Die Zeit verging. Beide sind in Rente gegangen. Frau Valladares Smith, 70, stammt ursprünglich aus Indien, war Sprachlehrerin und arbeitet jetzt als Freiwillige, um Einwanderern Englisch beizubringen. Herr Valladares Smith, 78, aus Memphis, war Immobilienanwalt.

In der Nachbarschaft ragten höhere Gebäude empor und versperrten ihnen die Sicht und das Licht. Neuere Aktionäre waren weniger gewissenhaft bei der Pflege der Gemeinschaftsbereiche, also beauftragte das Gebäude jemanden mit der Reinigung. Und die Wohnung des Paares war zwei Treppen hoch.

„Als wir älter wurden, dachten wir: ‚Wir haben genug davon, wir möchten eine Veränderung’“, sagte Frau Valladares Smith. „Wir wollten ein neues Kapitel aufschlagen.“

Das bedeutete einen neuen Standort in Manhattan, der mit der U-Bahn zu erreichen ist, in der Nähe eines Parks. „Wir wollten ein Viertel, das wirtschaftlich etwas zurückgenommen wird“, sagte Valladares Smith. „Wir wollten kein Türsteher-Gebäude.“

Sie wollten einen Aufzug und eine Verwaltungsgesellschaft. „Wir hatten genug von der Selbstverwaltung“, sagte er.

Sie kontaktierten Frances Wilson, eine Agentin bei Bond New York, die oft Einheiten in ihrem Gebäude im East Village verkaufte.

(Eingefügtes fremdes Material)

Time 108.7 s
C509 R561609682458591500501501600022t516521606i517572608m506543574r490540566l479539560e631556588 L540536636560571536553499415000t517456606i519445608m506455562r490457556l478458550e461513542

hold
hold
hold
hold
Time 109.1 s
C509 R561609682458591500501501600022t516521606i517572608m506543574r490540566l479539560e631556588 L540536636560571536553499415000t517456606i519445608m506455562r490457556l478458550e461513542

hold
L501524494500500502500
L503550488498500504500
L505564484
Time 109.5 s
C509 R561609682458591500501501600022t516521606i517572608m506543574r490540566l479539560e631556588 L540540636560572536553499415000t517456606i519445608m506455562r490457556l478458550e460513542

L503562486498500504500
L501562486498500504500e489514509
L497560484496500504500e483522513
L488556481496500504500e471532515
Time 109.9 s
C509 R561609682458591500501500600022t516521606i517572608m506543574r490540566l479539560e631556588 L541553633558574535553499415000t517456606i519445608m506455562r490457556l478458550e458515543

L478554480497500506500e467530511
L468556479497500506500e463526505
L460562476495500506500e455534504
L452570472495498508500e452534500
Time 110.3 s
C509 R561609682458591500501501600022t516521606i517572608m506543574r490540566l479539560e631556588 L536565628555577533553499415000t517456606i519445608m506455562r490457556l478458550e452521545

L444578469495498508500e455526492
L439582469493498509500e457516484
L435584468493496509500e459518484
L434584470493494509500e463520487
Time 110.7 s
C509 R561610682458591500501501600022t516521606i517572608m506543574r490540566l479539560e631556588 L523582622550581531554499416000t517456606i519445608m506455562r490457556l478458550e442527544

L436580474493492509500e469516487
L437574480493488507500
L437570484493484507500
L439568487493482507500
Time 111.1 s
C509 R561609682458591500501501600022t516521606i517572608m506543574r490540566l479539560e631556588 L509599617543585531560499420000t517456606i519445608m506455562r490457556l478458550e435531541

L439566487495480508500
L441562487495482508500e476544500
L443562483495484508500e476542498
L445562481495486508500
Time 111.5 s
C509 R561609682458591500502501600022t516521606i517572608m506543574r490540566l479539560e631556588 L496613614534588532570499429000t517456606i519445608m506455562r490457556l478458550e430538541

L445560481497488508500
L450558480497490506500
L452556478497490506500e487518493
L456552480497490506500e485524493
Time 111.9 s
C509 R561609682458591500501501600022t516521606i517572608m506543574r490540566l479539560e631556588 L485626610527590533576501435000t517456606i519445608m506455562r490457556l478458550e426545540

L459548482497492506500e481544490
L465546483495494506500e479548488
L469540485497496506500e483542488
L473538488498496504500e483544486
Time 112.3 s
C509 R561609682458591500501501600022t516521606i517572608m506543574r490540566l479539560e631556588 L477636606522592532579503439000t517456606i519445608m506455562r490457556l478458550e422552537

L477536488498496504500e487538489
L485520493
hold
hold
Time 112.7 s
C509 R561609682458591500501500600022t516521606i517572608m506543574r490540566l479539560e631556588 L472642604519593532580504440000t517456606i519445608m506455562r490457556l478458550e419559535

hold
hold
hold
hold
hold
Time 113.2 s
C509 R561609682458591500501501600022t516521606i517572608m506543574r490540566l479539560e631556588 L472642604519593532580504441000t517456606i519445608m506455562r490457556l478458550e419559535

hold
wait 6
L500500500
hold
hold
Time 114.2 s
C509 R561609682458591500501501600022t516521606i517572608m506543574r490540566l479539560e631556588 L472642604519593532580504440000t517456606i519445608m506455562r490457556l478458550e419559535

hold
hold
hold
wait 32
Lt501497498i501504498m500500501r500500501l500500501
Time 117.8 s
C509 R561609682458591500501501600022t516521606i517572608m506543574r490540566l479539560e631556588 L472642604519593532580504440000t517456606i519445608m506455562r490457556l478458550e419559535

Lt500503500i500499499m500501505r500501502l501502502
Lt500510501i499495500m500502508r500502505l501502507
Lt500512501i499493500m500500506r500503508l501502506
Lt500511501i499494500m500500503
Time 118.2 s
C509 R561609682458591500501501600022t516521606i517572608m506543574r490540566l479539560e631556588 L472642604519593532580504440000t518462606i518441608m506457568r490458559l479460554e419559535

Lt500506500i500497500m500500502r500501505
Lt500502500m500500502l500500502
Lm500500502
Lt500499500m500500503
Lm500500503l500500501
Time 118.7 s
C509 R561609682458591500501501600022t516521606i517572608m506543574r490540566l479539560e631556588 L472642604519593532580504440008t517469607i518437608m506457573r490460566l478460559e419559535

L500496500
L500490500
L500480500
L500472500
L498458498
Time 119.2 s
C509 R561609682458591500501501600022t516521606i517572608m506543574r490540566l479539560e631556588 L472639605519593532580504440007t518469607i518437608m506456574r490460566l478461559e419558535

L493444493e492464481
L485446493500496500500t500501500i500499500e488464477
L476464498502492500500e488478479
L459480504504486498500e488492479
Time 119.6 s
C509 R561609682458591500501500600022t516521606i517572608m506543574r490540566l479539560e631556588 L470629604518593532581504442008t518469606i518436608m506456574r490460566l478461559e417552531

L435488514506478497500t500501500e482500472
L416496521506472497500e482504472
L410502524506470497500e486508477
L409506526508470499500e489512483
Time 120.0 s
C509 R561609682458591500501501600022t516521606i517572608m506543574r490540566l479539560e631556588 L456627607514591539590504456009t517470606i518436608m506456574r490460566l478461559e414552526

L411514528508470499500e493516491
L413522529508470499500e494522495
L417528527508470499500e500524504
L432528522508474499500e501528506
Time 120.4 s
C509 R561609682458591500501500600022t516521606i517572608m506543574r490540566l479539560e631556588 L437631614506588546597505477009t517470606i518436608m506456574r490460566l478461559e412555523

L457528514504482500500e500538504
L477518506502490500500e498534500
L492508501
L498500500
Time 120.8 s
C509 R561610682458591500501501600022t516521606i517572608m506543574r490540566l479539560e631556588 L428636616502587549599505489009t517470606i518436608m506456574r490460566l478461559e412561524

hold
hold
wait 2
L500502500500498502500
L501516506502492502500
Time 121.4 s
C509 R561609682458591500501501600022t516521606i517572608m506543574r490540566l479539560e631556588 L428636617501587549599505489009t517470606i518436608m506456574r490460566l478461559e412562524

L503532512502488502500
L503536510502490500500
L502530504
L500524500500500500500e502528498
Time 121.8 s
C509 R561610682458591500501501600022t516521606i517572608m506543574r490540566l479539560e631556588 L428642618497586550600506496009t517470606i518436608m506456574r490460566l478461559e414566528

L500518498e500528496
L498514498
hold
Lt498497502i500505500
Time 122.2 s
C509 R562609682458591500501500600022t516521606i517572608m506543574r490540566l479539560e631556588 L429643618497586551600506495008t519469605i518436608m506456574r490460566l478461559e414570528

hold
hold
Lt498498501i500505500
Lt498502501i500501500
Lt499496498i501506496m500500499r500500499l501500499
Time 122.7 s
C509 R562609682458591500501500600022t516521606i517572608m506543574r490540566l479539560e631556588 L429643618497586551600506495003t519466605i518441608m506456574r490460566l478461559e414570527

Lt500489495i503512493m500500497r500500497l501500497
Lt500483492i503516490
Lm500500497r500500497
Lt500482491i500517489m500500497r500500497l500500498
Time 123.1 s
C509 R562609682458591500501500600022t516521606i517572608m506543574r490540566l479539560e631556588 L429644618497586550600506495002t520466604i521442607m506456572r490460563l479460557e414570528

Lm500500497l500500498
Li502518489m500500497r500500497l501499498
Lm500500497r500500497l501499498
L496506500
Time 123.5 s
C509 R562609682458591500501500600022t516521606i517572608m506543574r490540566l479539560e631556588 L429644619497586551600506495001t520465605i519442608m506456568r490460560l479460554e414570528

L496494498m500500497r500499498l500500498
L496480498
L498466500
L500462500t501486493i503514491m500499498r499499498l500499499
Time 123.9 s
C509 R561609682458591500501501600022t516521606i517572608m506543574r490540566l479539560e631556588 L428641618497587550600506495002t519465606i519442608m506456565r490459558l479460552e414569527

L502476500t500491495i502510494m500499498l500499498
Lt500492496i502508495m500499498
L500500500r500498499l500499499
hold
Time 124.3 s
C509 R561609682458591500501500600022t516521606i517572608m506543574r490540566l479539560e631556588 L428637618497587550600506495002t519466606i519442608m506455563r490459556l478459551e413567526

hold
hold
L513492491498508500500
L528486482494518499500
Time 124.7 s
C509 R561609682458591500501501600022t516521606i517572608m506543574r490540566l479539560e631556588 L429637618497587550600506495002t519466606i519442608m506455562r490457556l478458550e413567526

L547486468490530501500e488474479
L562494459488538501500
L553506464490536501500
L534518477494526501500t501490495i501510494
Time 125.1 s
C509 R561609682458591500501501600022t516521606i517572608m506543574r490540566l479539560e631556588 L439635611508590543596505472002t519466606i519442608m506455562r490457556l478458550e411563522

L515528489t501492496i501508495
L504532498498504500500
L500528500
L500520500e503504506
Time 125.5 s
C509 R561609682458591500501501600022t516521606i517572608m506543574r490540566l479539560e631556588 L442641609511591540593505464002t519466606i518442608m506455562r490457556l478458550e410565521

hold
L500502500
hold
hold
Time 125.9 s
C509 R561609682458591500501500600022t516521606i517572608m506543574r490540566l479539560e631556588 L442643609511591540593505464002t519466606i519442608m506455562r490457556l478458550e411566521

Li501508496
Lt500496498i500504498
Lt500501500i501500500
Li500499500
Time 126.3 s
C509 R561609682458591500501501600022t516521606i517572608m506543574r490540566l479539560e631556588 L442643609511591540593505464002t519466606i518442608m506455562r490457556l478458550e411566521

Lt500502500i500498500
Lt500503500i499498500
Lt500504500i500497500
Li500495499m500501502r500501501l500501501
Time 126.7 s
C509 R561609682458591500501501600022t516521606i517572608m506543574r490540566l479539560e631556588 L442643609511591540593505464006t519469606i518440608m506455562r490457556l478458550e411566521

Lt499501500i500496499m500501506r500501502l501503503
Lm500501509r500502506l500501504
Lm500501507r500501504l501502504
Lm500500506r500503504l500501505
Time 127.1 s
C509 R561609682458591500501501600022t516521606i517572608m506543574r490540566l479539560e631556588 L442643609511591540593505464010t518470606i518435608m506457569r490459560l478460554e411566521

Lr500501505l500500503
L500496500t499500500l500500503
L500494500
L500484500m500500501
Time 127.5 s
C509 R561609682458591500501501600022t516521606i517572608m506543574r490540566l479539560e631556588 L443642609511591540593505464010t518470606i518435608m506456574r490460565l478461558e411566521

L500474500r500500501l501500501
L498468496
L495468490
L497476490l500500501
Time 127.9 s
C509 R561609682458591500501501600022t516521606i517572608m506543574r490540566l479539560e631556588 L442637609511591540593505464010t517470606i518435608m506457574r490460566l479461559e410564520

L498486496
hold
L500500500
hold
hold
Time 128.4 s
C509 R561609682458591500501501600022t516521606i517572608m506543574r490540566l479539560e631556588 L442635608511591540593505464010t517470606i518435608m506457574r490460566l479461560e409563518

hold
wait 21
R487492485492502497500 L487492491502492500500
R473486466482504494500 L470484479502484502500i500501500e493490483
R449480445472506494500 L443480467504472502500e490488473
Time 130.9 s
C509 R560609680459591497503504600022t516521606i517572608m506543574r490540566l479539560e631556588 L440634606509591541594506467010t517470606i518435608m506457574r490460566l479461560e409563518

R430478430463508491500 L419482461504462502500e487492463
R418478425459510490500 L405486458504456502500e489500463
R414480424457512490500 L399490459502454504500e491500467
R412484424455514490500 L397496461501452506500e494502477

Ihre Wohnung, deren monatlicher Unterhalt 650 Dollar betrug, war im Wert gestiegen und für 650.000 Dollar verkauft worden.

Frau Wilson schlug dem Paar vor, sich in Upper Manhattan umzusehen, wo sie ein Ein-Zimmer-Zimmer in ihrer Preisklasse von 400.000 bis 450.000 US-Dollar finden könnten.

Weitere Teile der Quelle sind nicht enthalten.